Я не филолог и потому не хочу проводить анализ произведения. Рассказываю лишь о своей реакции. Художественная глубина «Ракового корпуса» вначале заслонила мысль Солженицына. Радостно было, что наконец возродилась великая русская литература и достигла высоты Гоголя, Достоевского, Толстого.
И еще одна сторона, чисто художественная, поразила. До Солженицына натурализм казался мне чем-то нехудожественным и даже патологическим в некоторых случаях, он как бы подготавливал свой антипод — декаданс.
И вот «натурализм», но особенный, притчевый, потому, может быть, что вся история наша — огромная притча, включающая в себя Христовы и все, все другие притчи.
Я встретил потом человека, знавшего больницу, описанную Солженицыным. Он говорил мне, что узнал врачей и многое другое — настолько все списано с действительности, пережитой Солженицыным. Вывод из этого он делал отрицательный: «фотография».
Глупый, конечно, вывод. До чтения книги я и сам думал то же о натурализме. Но «ненатуралистическая» его, неудачная, по-моему, пьеса «Свеча на ветру» показывает, что у Солженицына особое видение мира: он не отдается воле фантазии, а через явления, детали увиденного в реальности проникает в духовное содержание целого мира. В этом, как мне кажется, и есть суть притчи. Подтверждением этого для меня являются и другие неудачи Солженицына — Сталин в «Круге первом», Ленин в «Ленине в Цюрихе». В этих произведениях есть, правда, и другая причина художественной неудачи — ненависть. Ненависть, как и другие сильные эмоции, видимо, необходимы настоящему художнику, но не затемняющие видение, прошедшие через «магический кристалл» художника, иначе это крик, или гротеск, или что-то иное, но не художественное. Гротеск может быть художественным, но он не свойственен гению Солженицына.

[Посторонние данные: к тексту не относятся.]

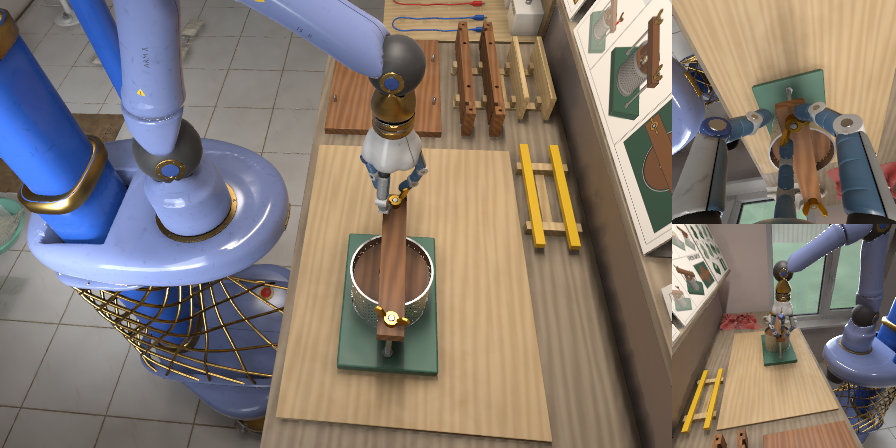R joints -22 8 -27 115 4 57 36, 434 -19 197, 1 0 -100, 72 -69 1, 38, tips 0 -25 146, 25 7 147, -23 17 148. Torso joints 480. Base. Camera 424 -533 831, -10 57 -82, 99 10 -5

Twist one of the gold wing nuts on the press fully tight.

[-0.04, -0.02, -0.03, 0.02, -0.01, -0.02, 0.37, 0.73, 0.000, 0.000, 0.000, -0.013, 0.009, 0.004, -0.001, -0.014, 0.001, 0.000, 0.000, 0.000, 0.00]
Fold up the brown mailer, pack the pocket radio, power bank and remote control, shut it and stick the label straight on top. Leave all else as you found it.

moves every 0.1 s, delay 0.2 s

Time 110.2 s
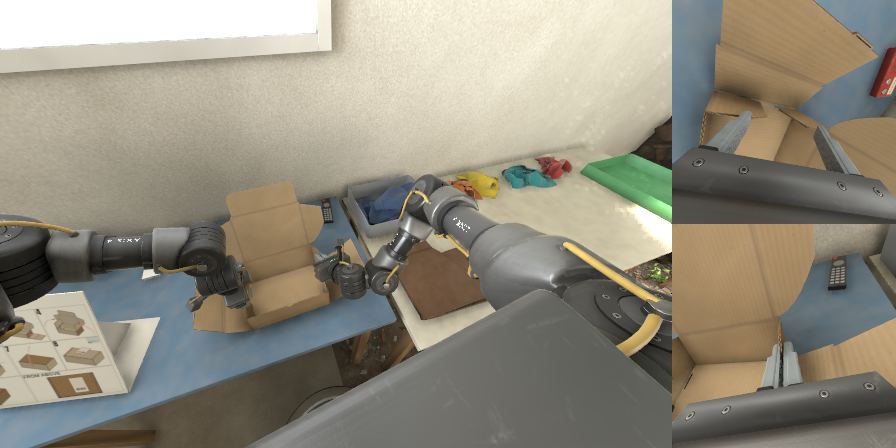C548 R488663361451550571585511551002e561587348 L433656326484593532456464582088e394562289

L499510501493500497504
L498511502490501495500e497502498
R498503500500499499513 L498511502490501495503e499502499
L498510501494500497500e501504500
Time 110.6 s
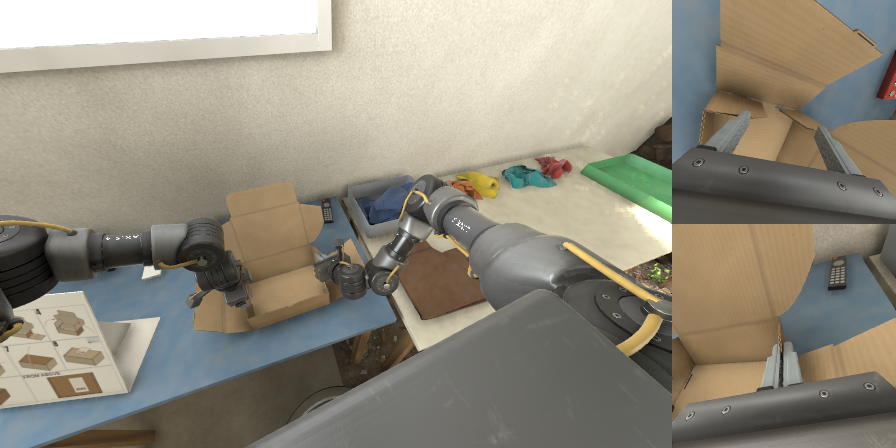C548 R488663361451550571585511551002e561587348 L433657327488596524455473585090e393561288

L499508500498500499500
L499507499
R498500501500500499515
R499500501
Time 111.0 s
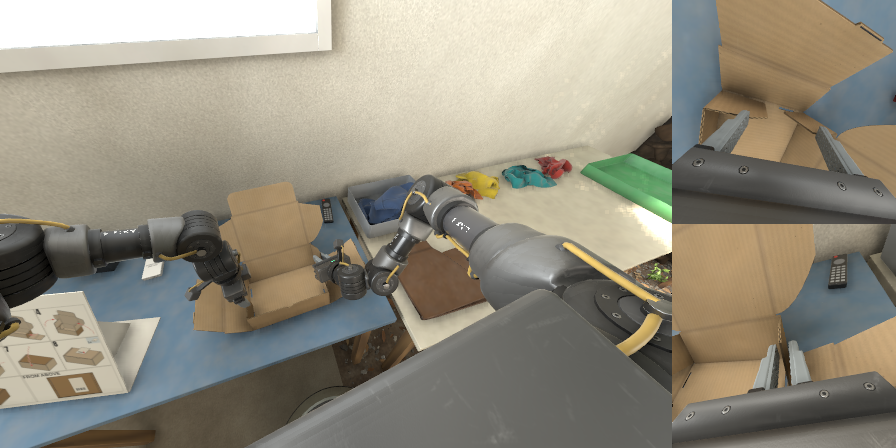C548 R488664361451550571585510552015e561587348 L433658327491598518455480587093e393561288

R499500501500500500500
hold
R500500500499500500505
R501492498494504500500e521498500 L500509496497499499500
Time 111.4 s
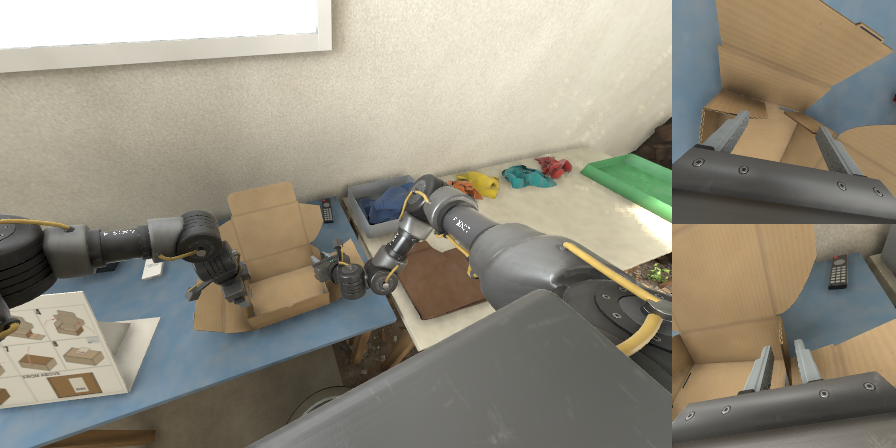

Мне трудно писать об этом, т. к. тут нужны особые слова, чтобы точно и ясно выразить ощущение солженицынского творчества. Таких слов я не знаю и не встречал даже у профессиональных литературоведов и критиков. Все они скользят по поверхности Солженицына, да и упрекать их нельзя в этом: пойди, подступись к загадке гения.
Много споров в нашем кругу вызвали женские образы «Ракового корпуса», особенно Вега. Мне казалось тогда, что здесь Солженицын ниже своего гения.
Когда сидишь в заключении, то образ женщины преследует тебя. Но не цельный образ, а раздвоенный — нечто далекое, таинственно-прекрасное, ослепительно-возвышенное, связанное со всем дорогим для тебя в себе и вокруг тебя, и… баба, самка, лишенная каких-либо черт, кроме одной. И не случайно Вега — Вега, т. е. Звезда, да еще с какой-то особой звуковой мелодией тайны.
Сейчас мне не кажется, что Вега — неудача. Да, она лишена черт, делающих ее живой женщиной. Это мечта зэка, и ее Солженицын выразил глубоко.
Большое значение для моего духовного развития имела мысль Шулубина: «Именно для России, с нашими раскаяниями, исповедями и мятежами, с Достоевским, Толстым и Кропоткиным, один только верный социализм есть: нравственный».